Jack Donnelly was born in Portland, Oregon in 2001 but after a few years he moved with his family to Bloomington, Indiana where he grew up. As a twin, Jack always tried to be independent of his twin sister and become his own person, developing interests personal to him; the most prominent being his interest in art. Jack started with an interest in realism, drawing graphite portraits as detailed and true-to-life as possible, even selling pieces to friends at school for extra practice.

With an emotional drive, Jack let his heart lead his work, taking on darker topics like death and mental illness. Jack would surround himself with as many types of art as he could, taking an avid interest in researching musical art as well as designing and thrifting clothing. Jack drew inspiration from many movements and periods including, the postmodern movement, the surrealist period, the cubist style, and the neo-expressionist movement where he found great inspiration from Jean Michel Basquiat.

Jack excelled in the use of digital applications like photoshop and became the top graphic art student in his high school. This graphic art has become Jack’s primary medium.
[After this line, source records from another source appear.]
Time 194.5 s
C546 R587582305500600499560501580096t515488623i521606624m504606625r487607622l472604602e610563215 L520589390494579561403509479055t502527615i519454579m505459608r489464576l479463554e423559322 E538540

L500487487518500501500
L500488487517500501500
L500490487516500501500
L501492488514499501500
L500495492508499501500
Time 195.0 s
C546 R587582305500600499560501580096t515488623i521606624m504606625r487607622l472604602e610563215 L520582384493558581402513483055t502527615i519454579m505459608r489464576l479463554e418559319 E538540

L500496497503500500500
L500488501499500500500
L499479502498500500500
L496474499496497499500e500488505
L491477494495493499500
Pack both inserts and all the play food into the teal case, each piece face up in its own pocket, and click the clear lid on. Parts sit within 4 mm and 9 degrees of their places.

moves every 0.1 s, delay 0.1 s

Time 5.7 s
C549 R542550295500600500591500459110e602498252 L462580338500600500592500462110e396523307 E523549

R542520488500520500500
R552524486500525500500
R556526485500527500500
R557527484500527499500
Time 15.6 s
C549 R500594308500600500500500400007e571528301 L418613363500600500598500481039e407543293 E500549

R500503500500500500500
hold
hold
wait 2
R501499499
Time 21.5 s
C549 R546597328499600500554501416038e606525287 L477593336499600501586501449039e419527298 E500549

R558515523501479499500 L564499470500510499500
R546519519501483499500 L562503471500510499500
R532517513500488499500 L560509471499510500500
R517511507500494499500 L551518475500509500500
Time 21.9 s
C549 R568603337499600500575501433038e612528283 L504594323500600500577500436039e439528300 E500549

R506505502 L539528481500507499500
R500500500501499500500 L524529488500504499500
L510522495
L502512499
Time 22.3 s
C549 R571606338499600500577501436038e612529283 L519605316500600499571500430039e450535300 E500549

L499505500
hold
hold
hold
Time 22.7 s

“I have always been interested in how when you construct a figure it is considered art but at some point, you are imitating life. I think that everything is art, but I like to mix realism with more abstract styles to express the complexity of our world. This mixing of styles is my way of commenting on how fascinating it is that we have so many ways of expressing the same idea. I could draw a detailed figure of a man; blending shadows and highlights, measuring every precise angle, or I could carefully combine colors and circles and curved lines, with seemingly no meaning on their own, to create the figure of a man so the same. I have fun using both tactics, like painting while wearing mis-matched glasses; the right lens a piece of broken, orange-tinted glass from a bottle, the left lens a clear, clean-cut piece of glass from a microscope.”